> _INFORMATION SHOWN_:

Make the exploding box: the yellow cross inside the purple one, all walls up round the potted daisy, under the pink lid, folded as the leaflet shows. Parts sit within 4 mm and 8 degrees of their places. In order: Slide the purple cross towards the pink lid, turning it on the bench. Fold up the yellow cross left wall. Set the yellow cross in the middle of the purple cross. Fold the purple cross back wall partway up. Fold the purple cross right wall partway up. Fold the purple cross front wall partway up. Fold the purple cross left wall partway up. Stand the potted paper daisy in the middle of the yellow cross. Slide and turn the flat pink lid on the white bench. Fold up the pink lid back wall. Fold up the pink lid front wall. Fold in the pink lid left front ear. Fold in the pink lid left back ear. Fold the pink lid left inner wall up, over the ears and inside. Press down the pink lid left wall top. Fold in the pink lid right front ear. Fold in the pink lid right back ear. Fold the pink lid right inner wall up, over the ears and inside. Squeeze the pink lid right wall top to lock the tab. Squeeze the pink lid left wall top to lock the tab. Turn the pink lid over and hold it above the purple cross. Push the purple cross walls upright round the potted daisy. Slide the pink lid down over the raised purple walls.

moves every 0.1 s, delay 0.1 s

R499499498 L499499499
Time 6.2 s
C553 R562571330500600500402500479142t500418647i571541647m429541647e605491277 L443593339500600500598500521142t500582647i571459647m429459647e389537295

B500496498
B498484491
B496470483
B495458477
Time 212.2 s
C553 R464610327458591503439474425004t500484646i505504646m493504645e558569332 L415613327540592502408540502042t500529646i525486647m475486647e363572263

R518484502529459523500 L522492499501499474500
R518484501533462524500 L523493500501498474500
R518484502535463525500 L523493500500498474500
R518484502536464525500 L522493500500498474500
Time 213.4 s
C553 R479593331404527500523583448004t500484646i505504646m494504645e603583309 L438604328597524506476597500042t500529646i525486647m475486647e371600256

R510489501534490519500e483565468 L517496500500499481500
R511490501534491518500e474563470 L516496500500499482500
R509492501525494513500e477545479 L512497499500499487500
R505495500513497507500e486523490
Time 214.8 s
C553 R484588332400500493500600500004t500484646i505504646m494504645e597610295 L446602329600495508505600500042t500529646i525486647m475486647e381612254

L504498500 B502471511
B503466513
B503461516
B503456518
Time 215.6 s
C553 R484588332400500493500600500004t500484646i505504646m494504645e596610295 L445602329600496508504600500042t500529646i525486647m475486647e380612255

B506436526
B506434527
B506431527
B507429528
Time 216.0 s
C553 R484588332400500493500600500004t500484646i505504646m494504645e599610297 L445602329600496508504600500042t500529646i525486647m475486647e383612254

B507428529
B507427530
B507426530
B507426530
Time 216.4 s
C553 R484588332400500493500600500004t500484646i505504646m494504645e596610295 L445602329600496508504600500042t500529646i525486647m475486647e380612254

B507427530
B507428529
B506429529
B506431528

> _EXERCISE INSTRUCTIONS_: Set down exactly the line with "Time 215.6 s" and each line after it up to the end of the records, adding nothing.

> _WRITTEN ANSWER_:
Time 215.6 s
C553 R484588332400500493500600500004t500484646i505504646m494504645e596610295 L445602329600496508504600500042t500529646i525486647m475486647e380612255

B506436526
B506434527
B506431527
B507429528
Time 216.0 s
C553 R484588332400500493500600500004t500484646i505504646m494504645e599610297 L445602329600496508504600500042t500529646i525486647m475486647e383612254

B507428529
B507427530
B507426530
B507426530
Time 216.4 s
C553 R484588332400500493500600500004t500484646i505504646m494504645e596610295 L445602329600496508504600500042t500529646i525486647m475486647e380612254

B507427530
B507428529
B506429529
B506431528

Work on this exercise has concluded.